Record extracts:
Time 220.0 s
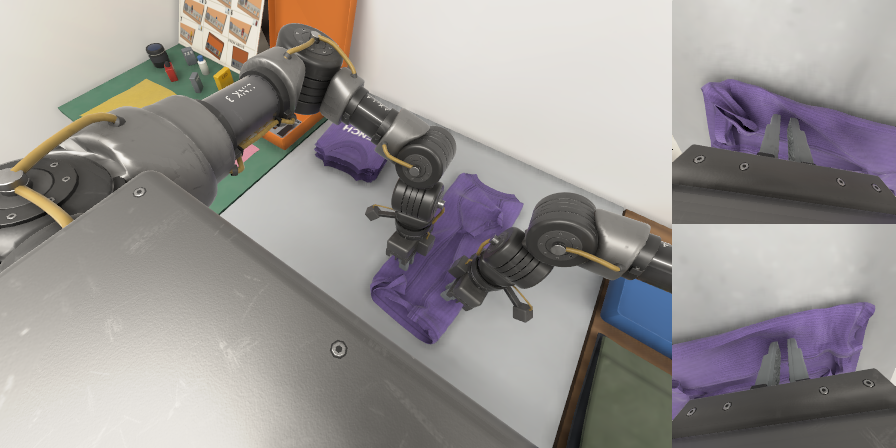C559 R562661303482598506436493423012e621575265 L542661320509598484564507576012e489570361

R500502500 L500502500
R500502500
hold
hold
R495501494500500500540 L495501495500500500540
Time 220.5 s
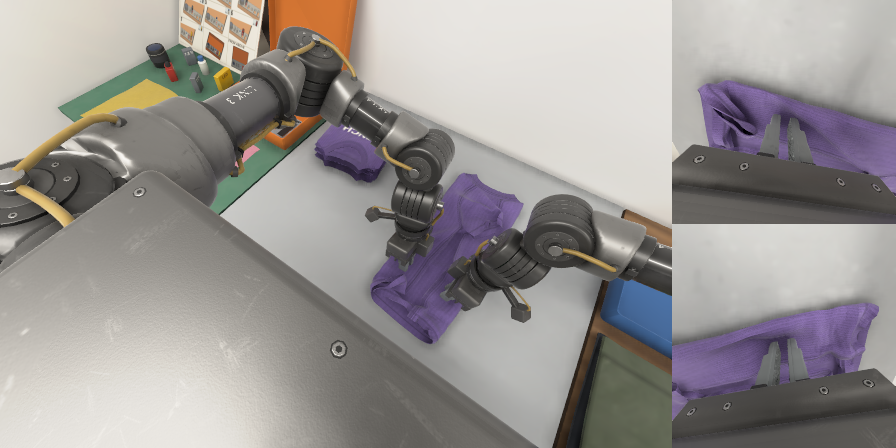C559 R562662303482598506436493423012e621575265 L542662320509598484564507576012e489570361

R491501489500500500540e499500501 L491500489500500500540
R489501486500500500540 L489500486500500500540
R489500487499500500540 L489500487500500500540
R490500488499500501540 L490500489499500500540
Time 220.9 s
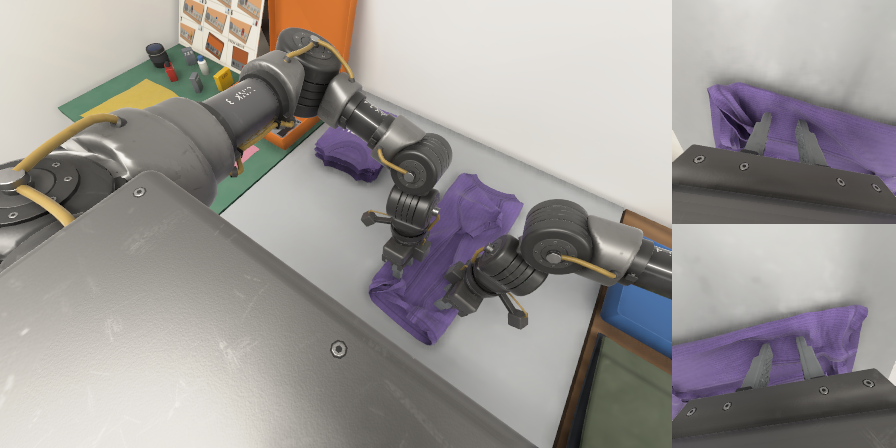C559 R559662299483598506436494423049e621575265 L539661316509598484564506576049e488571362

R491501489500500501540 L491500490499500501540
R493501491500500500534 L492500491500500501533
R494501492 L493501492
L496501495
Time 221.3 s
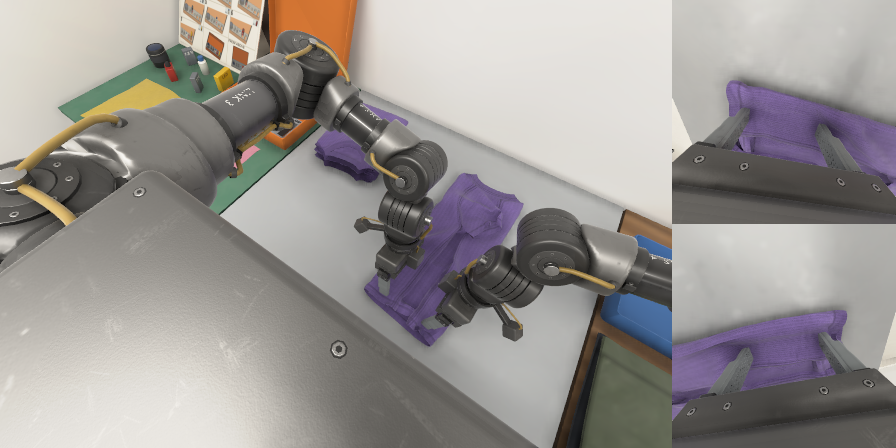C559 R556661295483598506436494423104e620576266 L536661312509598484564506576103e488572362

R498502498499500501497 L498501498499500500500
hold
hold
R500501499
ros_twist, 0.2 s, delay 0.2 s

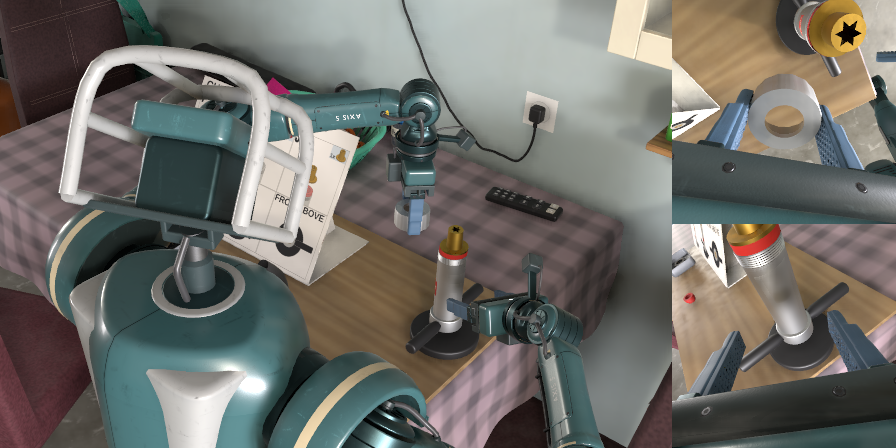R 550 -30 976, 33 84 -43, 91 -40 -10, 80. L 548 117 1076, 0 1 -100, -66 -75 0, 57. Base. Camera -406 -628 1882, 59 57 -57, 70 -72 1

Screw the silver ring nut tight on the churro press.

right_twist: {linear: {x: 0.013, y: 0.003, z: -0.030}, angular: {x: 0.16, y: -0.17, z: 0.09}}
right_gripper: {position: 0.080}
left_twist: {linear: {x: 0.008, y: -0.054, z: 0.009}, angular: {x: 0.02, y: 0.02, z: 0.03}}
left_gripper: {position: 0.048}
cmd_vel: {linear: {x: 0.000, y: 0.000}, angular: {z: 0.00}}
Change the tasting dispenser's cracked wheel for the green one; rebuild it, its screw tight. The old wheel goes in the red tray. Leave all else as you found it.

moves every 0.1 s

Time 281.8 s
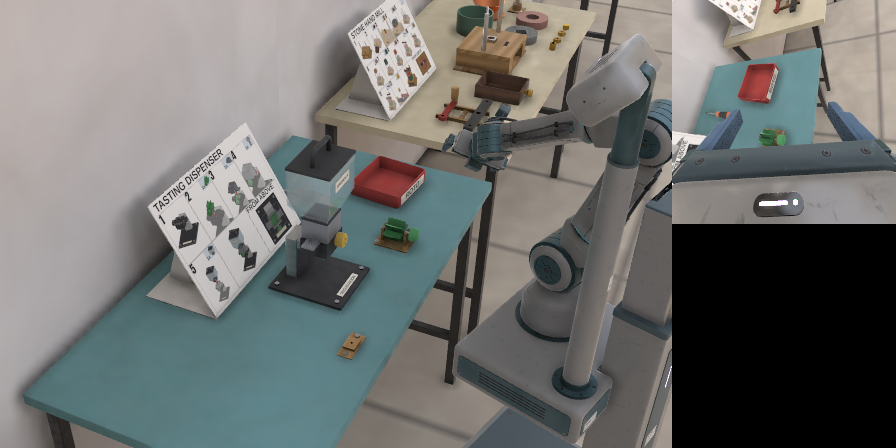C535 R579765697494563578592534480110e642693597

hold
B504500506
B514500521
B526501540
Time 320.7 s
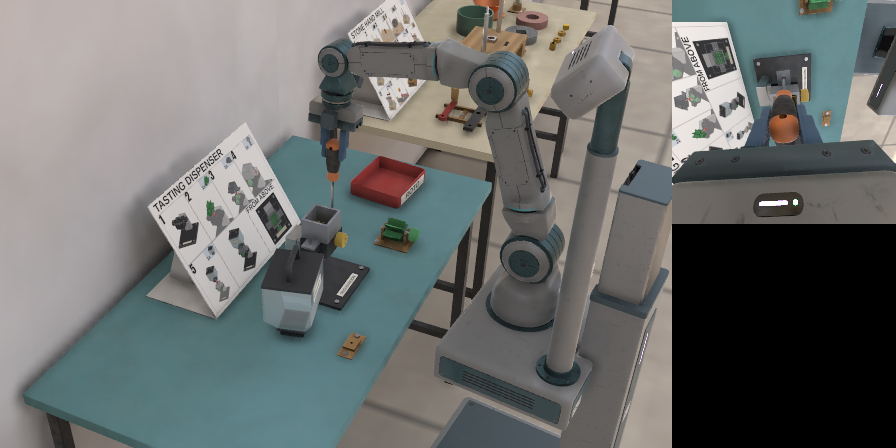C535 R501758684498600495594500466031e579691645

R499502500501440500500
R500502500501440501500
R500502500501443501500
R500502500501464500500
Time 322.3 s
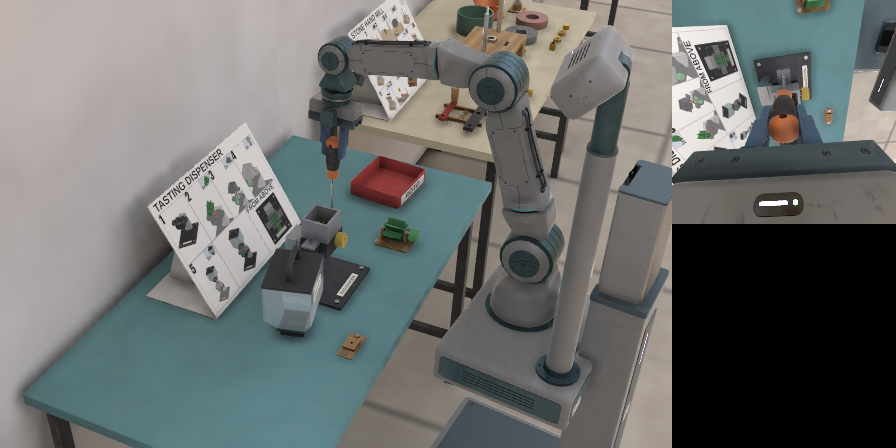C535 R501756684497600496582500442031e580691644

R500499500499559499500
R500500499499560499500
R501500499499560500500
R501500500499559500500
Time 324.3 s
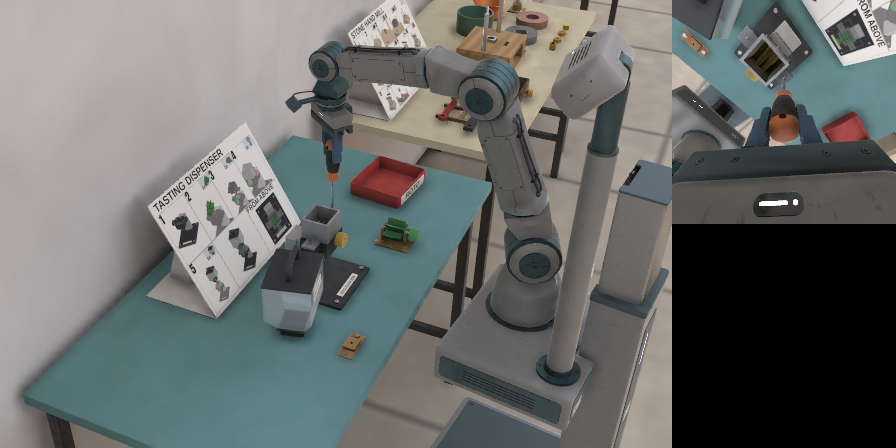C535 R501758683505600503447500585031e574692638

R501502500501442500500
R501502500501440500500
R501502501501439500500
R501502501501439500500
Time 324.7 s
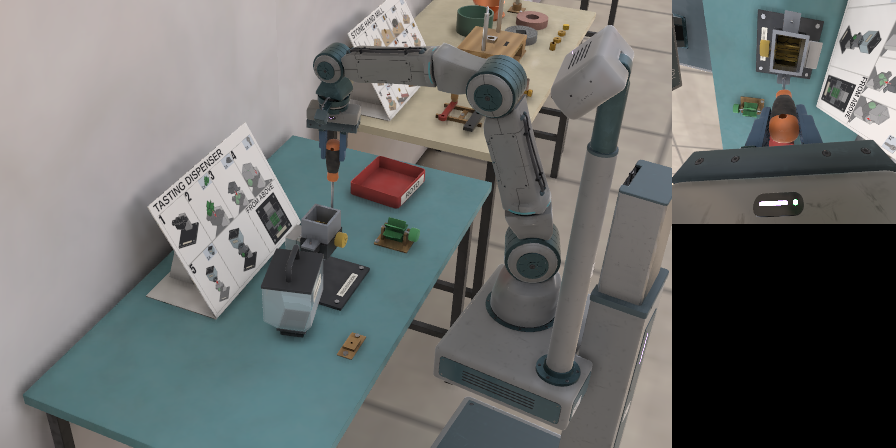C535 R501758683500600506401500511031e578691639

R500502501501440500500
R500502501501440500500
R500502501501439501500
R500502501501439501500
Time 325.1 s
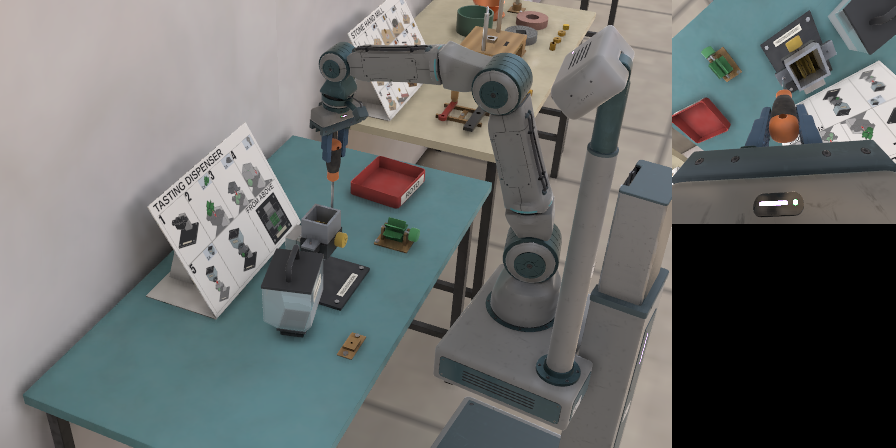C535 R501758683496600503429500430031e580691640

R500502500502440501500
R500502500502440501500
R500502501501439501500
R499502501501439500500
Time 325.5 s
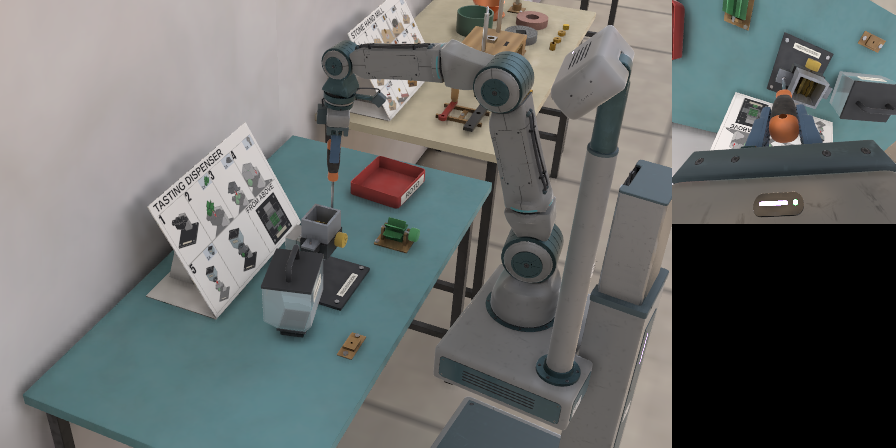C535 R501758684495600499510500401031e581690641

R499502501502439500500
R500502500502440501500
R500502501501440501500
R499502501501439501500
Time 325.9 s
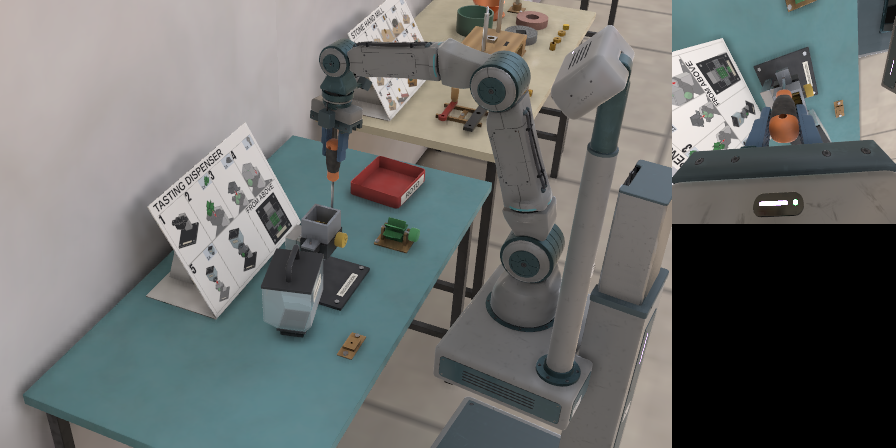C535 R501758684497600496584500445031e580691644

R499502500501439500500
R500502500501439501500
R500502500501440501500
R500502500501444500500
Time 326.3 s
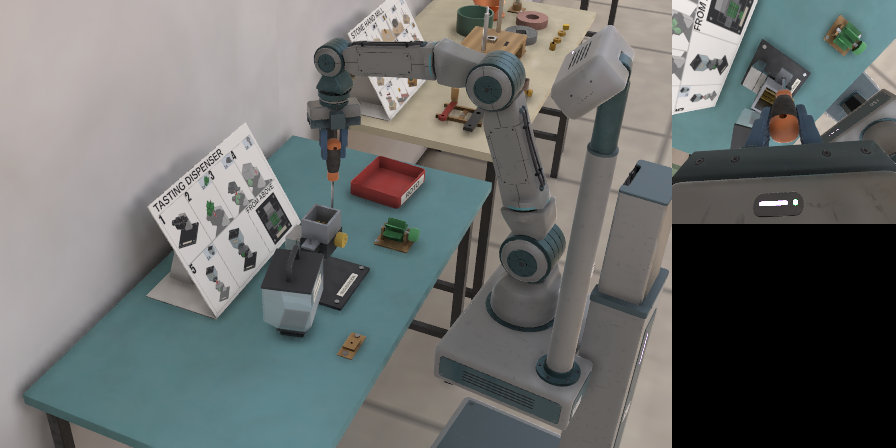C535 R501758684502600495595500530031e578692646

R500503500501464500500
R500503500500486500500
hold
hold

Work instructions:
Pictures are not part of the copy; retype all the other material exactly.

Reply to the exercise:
Time 220.0 s
C559 R562661303482598506436493423012e621575265 L542661320509598484564507576012e489570361

R500502500 L500502500
R500502500
hold
hold
R495501494500500500540 L495501495500500500540
Time 220.5 s
C559 R562662303482598506436493423012e621575265 L542662320509598484564507576012e489570361

R491501489500500500540e499500501 L491500489500500500540
R489501486500500500540 L489500486500500500540
R489500487499500500540 L489500487500500500540
R490500488499500501540 L490500489499500500540
Time 220.9 s
C559 R559662299483598506436494423049e621575265 L539661316509598484564506576049e488571362

R491501489500500501540 L491500490499500501540
R493501491500500500534 L492500491500500501533
R494501492 L493501492
L496501495
Time 221.3 s
C559 R556661295483598506436494423104e620576266 L536661312509598484564506576103e488572362

R498502498499500501497 L498501498499500500500
hold
hold
R500501499
ros_twist, 0.2 s, delay 0.2 s

R 550 -30 976, 33 84 -43, 91 -40 -10, 80. L 548 117 1076, 0 1 -100, -66 -75 0, 57. Base. Camera -406 -628 1882, 59 57 -57, 70 -72 1

Screw the silver ring nut tight on the churro press.

right_twist: {linear: {x: 0.013, y: 0.003, z: -0.030}, angular: {x: 0.16, y: -0.17, z: 0.09}}
right_gripper: {position: 0.080}
left_twist: {linear: {x: 0.008, y: -0.054, z: 0.009}, angular: {x: 0.02, y: 0.02, z: 0.03}}
left_gripper: {position: 0.048}
cmd_vel: {linear: {x: 0.000, y: 0.000}, angular: {z: 0.00}}
Change the tasting dispenser's cracked wheel for the green one; rebuild it, its screw tight. The old wheel goes in the red tray. Leave all else as you found it.

moves every 0.1 s

Time 281.8 s
C535 R579765697494563578592534480110e642693597

hold
B504500506
B514500521
B526501540
Time 320.7 s
C535 R501758684498600495594500466031e579691645

R499502500501440500500
R500502500501440501500
R500502500501443501500
R500502500501464500500
Time 322.3 s
C535 R501756684497600496582500442031e580691644

R500499500499559499500
R500500499499560499500
R501500499499560500500
R501500500499559500500
Time 324.3 s
C535 R501758683505600503447500585031e574692638

R501502500501442500500
R501502500501440500500
R501502501501439500500
R501502501501439500500
Time 324.7 s
C535 R501758683500600506401500511031e578691639

R500502501501440500500
R500502501501440500500
R500502501501439501500
R500502501501439501500
Time 325.1 s
C535 R501758683496600503429500430031e580691640

R500502500502440501500
R500502500502440501500
R500502501501439501500
R499502501501439500500
Time 325.5 s
C535 R501758684495600499510500401031e581690641

R499502501502439500500
R500502500502440501500
R500502501501440501500
R499502501501439501500
Time 325.9 s
C535 R501758684497600496584500445031e580691644

R499502500501439500500
R500502500501439501500
R500502500501440501500
R500502500501444500500
Time 326.3 s
C535 R501758684502600495595500530031e578692646

R500503500501464500500
R500503500500486500500
hold
hold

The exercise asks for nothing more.